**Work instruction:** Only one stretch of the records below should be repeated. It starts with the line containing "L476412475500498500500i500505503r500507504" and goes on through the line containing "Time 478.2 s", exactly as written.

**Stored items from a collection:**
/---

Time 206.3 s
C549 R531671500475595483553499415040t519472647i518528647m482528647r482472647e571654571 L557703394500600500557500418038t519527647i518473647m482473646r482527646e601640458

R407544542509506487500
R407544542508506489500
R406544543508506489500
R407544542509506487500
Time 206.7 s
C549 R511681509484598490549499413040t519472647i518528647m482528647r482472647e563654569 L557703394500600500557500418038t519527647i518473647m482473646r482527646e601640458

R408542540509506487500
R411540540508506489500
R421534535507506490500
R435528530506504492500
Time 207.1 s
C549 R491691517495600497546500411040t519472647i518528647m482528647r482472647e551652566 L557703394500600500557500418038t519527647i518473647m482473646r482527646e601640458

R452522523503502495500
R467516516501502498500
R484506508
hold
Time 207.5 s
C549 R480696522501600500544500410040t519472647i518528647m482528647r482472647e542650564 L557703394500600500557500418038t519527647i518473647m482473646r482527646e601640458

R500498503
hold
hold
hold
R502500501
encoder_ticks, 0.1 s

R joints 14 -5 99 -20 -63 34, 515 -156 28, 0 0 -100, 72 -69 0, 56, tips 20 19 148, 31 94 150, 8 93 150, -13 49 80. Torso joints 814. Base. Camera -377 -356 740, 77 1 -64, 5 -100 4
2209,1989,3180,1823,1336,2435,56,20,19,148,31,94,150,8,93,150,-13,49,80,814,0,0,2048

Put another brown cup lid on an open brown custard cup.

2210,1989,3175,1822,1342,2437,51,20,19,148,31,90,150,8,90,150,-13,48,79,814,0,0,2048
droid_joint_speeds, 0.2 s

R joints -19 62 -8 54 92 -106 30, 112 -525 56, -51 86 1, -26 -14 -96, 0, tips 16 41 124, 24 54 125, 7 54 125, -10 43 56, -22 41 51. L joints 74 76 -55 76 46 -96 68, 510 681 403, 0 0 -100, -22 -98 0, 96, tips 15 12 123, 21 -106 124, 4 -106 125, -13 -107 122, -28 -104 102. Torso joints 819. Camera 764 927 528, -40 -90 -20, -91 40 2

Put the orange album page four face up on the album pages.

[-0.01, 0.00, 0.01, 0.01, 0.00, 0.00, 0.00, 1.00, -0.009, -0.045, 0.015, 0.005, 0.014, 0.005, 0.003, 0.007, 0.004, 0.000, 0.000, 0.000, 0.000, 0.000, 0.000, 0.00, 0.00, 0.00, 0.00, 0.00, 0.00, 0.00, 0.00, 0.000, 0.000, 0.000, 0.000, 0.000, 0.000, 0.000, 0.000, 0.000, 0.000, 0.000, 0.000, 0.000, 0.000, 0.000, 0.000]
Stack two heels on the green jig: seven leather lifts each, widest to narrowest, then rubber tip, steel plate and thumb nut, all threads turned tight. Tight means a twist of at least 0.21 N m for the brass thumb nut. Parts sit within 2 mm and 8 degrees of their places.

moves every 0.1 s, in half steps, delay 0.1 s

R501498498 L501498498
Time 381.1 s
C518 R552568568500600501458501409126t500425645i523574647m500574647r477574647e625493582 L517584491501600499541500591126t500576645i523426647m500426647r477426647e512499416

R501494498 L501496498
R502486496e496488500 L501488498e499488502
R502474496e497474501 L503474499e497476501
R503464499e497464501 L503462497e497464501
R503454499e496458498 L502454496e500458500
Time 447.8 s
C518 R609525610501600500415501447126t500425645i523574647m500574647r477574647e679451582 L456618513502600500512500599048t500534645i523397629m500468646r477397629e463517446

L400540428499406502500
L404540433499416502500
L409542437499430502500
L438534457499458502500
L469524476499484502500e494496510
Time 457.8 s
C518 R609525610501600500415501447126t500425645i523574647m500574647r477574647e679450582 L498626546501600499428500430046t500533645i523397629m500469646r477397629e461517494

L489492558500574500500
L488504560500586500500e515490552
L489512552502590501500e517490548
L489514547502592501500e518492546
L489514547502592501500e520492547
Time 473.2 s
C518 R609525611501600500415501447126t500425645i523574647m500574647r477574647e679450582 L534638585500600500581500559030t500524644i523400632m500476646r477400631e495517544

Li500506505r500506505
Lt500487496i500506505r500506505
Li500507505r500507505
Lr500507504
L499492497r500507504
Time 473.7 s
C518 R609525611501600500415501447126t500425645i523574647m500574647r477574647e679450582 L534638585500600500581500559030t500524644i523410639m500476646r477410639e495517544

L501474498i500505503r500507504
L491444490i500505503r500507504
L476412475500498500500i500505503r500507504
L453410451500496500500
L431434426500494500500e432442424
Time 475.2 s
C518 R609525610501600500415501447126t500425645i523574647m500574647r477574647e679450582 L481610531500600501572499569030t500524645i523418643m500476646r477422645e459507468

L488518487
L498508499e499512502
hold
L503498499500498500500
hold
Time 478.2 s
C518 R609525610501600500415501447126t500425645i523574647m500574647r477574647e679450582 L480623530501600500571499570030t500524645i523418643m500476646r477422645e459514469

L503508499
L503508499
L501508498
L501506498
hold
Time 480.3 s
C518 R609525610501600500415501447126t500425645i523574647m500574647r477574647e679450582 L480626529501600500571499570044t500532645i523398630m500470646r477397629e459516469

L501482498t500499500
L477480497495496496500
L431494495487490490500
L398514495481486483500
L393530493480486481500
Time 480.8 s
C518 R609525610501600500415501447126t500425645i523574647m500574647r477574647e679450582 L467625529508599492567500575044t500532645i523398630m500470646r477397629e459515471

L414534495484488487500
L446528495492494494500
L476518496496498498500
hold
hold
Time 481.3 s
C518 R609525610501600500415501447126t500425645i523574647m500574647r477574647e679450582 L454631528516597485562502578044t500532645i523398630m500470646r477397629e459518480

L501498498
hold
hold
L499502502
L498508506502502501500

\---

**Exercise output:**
L476412475500498500500i500505503r500507504
L453410451500496500500
L431434426500494500500e432442424
Time 475.2 s
C518 R609525610501600500415501447126t500425645i523574647m500574647r477574647e679450582 L481610531500600501572499569030t500524645i523418643m500476646r477422645e459507468

L488518487
L498508499e499512502
hold
L503498499500498500500
hold
Time 478.2 s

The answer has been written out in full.